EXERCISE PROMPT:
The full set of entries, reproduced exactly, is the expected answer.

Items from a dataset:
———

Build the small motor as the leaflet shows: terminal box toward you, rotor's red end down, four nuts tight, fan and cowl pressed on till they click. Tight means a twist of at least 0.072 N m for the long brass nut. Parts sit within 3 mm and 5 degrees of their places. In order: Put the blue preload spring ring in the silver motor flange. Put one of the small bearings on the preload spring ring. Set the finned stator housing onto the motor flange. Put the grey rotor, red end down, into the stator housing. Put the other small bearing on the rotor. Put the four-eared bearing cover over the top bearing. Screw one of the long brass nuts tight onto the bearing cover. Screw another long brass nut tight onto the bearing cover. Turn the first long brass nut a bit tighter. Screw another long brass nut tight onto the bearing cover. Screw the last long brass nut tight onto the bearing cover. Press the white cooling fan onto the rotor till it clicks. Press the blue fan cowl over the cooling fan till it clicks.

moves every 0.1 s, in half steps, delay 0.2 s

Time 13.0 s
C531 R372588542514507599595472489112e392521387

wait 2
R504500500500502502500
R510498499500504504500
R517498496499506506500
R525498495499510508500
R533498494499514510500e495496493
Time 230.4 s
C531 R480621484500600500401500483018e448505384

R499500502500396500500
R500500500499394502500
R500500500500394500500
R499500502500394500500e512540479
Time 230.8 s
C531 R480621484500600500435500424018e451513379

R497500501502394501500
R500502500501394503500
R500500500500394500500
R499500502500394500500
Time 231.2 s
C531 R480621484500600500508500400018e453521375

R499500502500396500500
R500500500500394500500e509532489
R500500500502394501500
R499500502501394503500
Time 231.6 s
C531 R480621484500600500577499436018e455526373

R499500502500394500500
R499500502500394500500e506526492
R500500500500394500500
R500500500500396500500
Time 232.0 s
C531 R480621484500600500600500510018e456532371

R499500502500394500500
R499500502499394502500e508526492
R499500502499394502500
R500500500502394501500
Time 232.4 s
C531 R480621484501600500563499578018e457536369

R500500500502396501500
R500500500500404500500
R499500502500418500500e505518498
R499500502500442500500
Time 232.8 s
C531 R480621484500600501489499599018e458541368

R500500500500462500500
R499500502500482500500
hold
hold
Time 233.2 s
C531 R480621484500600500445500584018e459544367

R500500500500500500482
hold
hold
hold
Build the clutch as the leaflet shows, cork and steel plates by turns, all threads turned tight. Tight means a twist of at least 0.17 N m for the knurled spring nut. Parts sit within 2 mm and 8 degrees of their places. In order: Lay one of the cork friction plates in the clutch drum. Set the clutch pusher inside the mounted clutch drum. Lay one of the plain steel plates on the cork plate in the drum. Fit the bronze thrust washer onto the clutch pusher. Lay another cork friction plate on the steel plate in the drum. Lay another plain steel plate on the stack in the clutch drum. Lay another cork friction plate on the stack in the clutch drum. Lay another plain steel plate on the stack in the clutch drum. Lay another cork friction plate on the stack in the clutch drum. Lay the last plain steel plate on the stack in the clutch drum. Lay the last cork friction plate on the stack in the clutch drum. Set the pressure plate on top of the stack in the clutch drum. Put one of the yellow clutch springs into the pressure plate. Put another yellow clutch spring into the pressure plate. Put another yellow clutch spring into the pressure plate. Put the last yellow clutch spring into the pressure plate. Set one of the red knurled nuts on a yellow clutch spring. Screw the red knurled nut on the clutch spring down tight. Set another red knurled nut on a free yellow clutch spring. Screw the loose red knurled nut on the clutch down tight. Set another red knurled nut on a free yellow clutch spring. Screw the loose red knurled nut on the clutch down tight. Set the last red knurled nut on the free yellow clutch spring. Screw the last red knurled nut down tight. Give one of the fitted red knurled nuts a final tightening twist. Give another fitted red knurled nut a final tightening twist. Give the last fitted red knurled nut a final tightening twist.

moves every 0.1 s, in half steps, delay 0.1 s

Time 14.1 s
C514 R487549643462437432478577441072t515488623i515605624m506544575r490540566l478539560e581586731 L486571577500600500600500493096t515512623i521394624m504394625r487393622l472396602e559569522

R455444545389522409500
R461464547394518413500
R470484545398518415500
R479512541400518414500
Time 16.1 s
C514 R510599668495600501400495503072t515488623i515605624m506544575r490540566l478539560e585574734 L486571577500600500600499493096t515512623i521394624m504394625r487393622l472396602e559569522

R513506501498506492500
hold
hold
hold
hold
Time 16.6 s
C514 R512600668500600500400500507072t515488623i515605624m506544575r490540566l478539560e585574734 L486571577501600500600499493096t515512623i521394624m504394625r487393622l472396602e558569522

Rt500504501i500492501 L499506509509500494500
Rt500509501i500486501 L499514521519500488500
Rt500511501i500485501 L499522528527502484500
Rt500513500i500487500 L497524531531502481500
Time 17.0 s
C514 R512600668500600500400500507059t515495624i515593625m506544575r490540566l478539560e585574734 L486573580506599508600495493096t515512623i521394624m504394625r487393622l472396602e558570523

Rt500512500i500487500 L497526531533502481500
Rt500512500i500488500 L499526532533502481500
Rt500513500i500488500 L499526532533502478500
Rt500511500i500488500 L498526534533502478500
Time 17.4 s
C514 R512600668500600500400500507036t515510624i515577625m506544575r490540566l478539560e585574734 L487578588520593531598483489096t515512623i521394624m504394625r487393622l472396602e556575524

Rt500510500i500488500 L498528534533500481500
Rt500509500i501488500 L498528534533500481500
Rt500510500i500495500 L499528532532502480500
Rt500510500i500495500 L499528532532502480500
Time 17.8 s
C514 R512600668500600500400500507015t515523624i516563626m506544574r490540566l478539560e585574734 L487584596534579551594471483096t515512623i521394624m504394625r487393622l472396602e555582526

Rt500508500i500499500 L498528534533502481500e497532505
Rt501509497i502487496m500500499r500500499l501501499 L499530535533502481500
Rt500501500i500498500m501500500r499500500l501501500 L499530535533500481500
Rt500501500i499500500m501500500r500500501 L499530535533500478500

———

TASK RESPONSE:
Build the small motor as the leaflet shows: terminal box toward you, rotor's red end down, four nuts tight, fan and cowl pressed on till they click. Tight means a twist of at least 0.072 N m for the long brass nut. Parts sit within 3 mm and 5 degrees of their places. In order: Put the blue preload spring ring in the silver motor flange. Put one of the small bearings on the preload spring ring. Set the finned stator housing onto the motor flange. Put the grey rotor, red end down, into the stator housing. Put the other small bearing on the rotor. Put the four-eared bearing cover over the top bearing. Screw one of the long brass nuts tight onto the bearing cover. Screw another long brass nut tight onto the bearing cover. Turn the first long brass nut a bit tighter. Screw another long brass nut tight onto the bearing cover. Screw the last long brass nut tight onto the bearing cover. Press the white cooling fan onto the rotor till it clicks. Press the blue fan cowl over the cooling fan till it clicks.

moves every 0.1 s, in half steps, delay 0.2 s

Time 13.0 s
C531 R372588542514507599595472489112e392521387

wait 2
R504500500500502502500
R510498499500504504500
R517498496499506506500
R525498495499510508500
R533498494499514510500e495496493
Time 230.4 s
C531 R480621484500600500401500483018e448505384

R499500502500396500500
R500500500499394502500
R500500500500394500500
R499500502500394500500e512540479
Time 230.8 s
C531 R480621484500600500435500424018e451513379

R497500501502394501500
R500502500501394503500
R500500500500394500500
R499500502500394500500
Time 231.2 s
C531 R480621484500600500508500400018e453521375

R499500502500396500500
R500500500500394500500e509532489
R500500500502394501500
R499500502501394503500
Time 231.6 s
C531 R480621484500600500577499436018e455526373

R499500502500394500500
R499500502500394500500e506526492
R500500500500394500500
R500500500500396500500
Time 232.0 s
C531 R480621484500600500600500510018e456532371

R499500502500394500500
R499500502499394502500e508526492
R499500502499394502500
R500500500502394501500
Time 232.4 s
C531 R480621484501600500563499578018e457536369

R500500500502396501500
R500500500500404500500
R499500502500418500500e505518498
R499500502500442500500
Time 232.8 s
C531 R480621484500600501489499599018e458541368

R500500500500462500500
R499500502500482500500
hold
hold
Time 233.2 s
C531 R480621484500600500445500584018e459544367

R500500500500500500482
hold
hold
hold
Build the clutch as the leaflet shows, cork and steel plates by turns, all threads turned tight. Tight means a twist of at least 0.17 N m for the knurled spring nut. Parts sit within 2 mm and 8 degrees of their places. In order: Lay one of the cork friction plates in the clutch drum. Set the clutch pusher inside the mounted clutch drum. Lay one of the plain steel plates on the cork plate in the drum. Fit the bronze thrust washer onto the clutch pusher. Lay another cork friction plate on the steel plate in the drum. Lay another plain steel plate on the stack in the clutch drum. Lay another cork friction plate on the stack in the clutch drum. Lay another plain steel plate on the stack in the clutch drum. Lay another cork friction plate on the stack in the clutch drum. Lay the last plain steel plate on the stack in the clutch drum. Lay the last cork friction plate on the stack in the clutch drum. Set the pressure plate on top of the stack in the clutch drum. Put one of the yellow clutch springs into the pressure plate. Put another yellow clutch spring into the pressure plate. Put another yellow clutch spring into the pressure plate. Put the last yellow clutch spring into the pressure plate. Set one of the red knurled nuts on a yellow clutch spring. Screw the red knurled nut on the clutch spring down tight. Set another red knurled nut on a free yellow clutch spring. Screw the loose red knurled nut on the clutch down tight. Set another red knurled nut on a free yellow clutch spring. Screw the loose red knurled nut on the clutch down tight. Set the last red knurled nut on the free yellow clutch spring. Screw the last red knurled nut down tight. Give one of the fitted red knurled nuts a final tightening twist. Give another fitted red knurled nut a final tightening twist. Give the last fitted red knurled nut a final tightening twist.

moves every 0.1 s, in half steps, delay 0.1 s

Time 14.1 s
C514 R487549643462437432478577441072t515488623i515605624m506544575r490540566l478539560e581586731 L486571577500600500600500493096t515512623i521394624m504394625r487393622l472396602e559569522

R455444545389522409500
R461464547394518413500
R470484545398518415500
R479512541400518414500
Time 16.1 s
C514 R510599668495600501400495503072t515488623i515605624m506544575r490540566l478539560e585574734 L486571577500600500600499493096t515512623i521394624m504394625r487393622l472396602e559569522

R513506501498506492500
hold
hold
hold
hold
Time 16.6 s
C514 R512600668500600500400500507072t515488623i515605624m506544575r490540566l478539560e585574734 L486571577501600500600499493096t515512623i521394624m504394625r487393622l472396602e558569522

Rt500504501i500492501 L499506509509500494500
Rt500509501i500486501 L499514521519500488500
Rt500511501i500485501 L499522528527502484500
Rt500513500i500487500 L497524531531502481500
Time 17.0 s
C514 R512600668500600500400500507059t515495624i515593625m506544575r490540566l478539560e585574734 L486573580506599508600495493096t515512623i521394624m504394625r487393622l472396602e558570523

Rt500512500i500487500 L497526531533502481500
Rt500512500i500488500 L499526532533502481500
Rt500513500i500488500 L499526532533502478500
Rt500511500i500488500 L498526534533502478500
Time 17.4 s
C514 R512600668500600500400500507036t515510624i515577625m506544575r490540566l478539560e585574734 L487578588520593531598483489096t515512623i521394624m504394625r487393622l472396602e556575524

Rt500510500i500488500 L498528534533500481500
Rt500509500i501488500 L498528534533500481500
Rt500510500i500495500 L499528532532502480500
Rt500510500i500495500 L499528532532502480500
Time 17.8 s
C514 R512600668500600500400500507015t515523624i516563626m506544574r490540566l478539560e585574734 L487584596534579551594471483096t515512623i521394624m504394625r487393622l472396602e555582526

Rt500508500i500499500 L498528534533502481500e497532505
Rt501509497i502487496m500500499r500500499l501501499 L499530535533502481500
Rt500501500i500498500m501500500r499500500l501501500 L499530535533500481500
Rt500501500i499500500m501500500r500500501 L499530535533500478500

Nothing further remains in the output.